Шрифт:
– Ты тут права, в наше время это всеобщее поветрие. Иногда складывается впечатление, что все хотят знать только одно: кто с кем спит? Или это действительно так важно? Как ты думаешь?
Мой вопрос не слишком понравился собеседнице, это я определила по тому, что прежде чем ответить Алла выпустила из ярко-красного рта густое облако сизого дыма.
– А я на сей счет ничего не думаю, мне глубоко на это наплевать. Лично я никого не впускаю в личную жизнь.
– А раньше впускала, – напомнила я.
– То, что было раньше, не имеет отношение к сегодняшнему дню. Скажи, Маша, только откровенно, зачем ты меня сюда пригласила? Чтобы обсудить мою личную жизнь?
«Да», – ответила я, но, как догадались некоторые из вас, только мысленно.
– Нет, меня интересует другое – что происходит в театре? И, в первую очередь, что происходит там с моим мужем? Кто если не ты можешь рассказать мне об этом?
– Мне кажется, ты преувеличиваешь мои знания. – Она быстро взглянула на меня. – А зачем тебе это знать?
В самом деле, зачем мне что-то знать о своем муже? Достаточно того, что ты знаешь о нем все. Почему-то я была уверена в этом на все сто процентов.
– Должна же я понять, что происходит в театре, чтобы помочь ему. Или полагаешь, я должна работать вслепую?
– Ты уверена, что мой рассказ тебе поможет?
– Надеюсь, чем более объемной будет картина, тем легче мне будет найти выход.
– Хорошо, помогу, чем смогу. Только не очень представляю, что ты хочешь узнать?
– В чем причина кризиса?
– Сложный вопрос. Мы – слишком маленький театр. Нас мало знают, о нас мало пишут.
– Но ведь первые годы театр был на подъеме, хотя тоже был маленьким и не слишком известным.
– Да, это так. – Алла задумалась. – У нас сложился постоянный контингент зрителей. Не большой, но зато эти люди ходили регулярно, приводили знакомых. Поэтому зал был всегда полон.
– Что же затем случилось? Согласись, ведь так не бывает, чтобы это произошло без серьезной причины.
– Возможно, пропал эффект новизны. Сначала мы были чем-то интересны, у нас были неплохие спектакли. Потом мы делали спектакли в целом не хуже, но и не лучше, на одном уровне. Зрители приходили к нам и не видели ничего для себя нового. И уходили, многие навсегда.
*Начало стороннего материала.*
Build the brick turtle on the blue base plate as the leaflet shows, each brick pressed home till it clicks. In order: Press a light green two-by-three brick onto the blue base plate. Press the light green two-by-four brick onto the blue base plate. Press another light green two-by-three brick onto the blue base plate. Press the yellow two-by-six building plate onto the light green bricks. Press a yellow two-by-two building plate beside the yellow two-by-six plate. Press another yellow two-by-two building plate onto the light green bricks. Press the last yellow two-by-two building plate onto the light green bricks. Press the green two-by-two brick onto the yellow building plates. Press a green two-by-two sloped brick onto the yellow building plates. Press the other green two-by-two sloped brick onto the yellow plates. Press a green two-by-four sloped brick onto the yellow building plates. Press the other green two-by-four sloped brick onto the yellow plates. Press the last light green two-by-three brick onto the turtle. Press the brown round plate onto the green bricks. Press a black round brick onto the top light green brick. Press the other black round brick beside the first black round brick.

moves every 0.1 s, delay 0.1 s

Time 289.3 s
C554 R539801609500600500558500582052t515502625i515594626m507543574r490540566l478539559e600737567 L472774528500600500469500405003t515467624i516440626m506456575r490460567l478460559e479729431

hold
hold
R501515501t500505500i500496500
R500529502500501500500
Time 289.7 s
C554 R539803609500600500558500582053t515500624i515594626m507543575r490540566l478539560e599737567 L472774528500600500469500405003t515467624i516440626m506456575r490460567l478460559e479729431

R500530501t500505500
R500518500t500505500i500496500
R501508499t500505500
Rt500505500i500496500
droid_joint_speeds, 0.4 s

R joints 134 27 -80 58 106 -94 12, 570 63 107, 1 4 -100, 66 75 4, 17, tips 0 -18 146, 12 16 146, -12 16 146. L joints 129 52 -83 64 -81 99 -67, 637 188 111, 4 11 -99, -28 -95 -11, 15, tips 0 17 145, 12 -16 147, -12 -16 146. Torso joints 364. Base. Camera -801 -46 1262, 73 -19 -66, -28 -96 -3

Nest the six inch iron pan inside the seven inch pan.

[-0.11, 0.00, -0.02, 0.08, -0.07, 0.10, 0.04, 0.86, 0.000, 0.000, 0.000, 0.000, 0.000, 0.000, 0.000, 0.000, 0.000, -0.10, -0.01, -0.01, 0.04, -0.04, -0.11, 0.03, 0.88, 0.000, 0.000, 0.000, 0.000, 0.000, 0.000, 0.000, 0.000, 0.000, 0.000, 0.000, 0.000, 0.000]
– Но почему так получилось? И кто в этом виноват? Женя?
– В театре всегда все зависит от режиссера, – не слишком охотно проговорила Алла.
– Значит, от него. Но в чем дело?
– Ну, откуда мне знать? – вдруг откровенно раздраженно сказала Алла. – Ты же жена, живешь с ним, должна знать лучше, что творится с твоим мужем.
– Да, ты права, – грустно вздохнула я, – должна, но не знаю. Тебе же известно, что с какого-то момента я перестала интересоваться театральными делами мужа. Теперь понимаю, что допустила большую ошибку, но прошлого не изменить.
– Да, уж, – произнесла Алла, не смотря на меня, – прошлое никогда не изменить. Особенно к лучшему.
Она не стала опровергать мои слова! Она же прекрасно знает о наших с мужем отношениях. Интересно, когда он жалуется ей на меня – до секса или после секса? Есть, правда, третий вариант – во время секса. Но я считаю его крайне маловероятным.
– Так что же случилось с моим мужем?
– Мне кажется, что в какой-то момент он погас. С какого-то момента им овладело что-то похожее на равнодушие. Если первоначально из него вырывался фонтан идей, то потом он вдруг иссяк. Повторял то, что уже было. В его работе появилась какая-то монотонность. И спектакли, соответственно, выходили такими же. Вроде бы вполне профессиональные, но без блеска. И зрители быстро это почувствовали. И проголосовали ногами.
– Хорошо, но почему новый спектакль вдруг получился таким ярким? Должна же быть причина.
Алла явно не торопилась с ответом.
– С какого-то момента он изменился. – Она произнесла эти слова с такой странной интонацией, что я невольно впилась в нее пристальным взглядом. Но Алла слишком хорошо владела собой, чтобы долго находиться под властью эмоций.
– Что же такое произошло, что он вдруг стал другим режиссером?
– Этот вопрос не ко мне. Если уж тебе неведомо, то мне и подавно.
Но я была уверена как раз в обратном. Она знала и знала то, чего не слишком хотела знать. И эта новость ломала всю мою концепцию.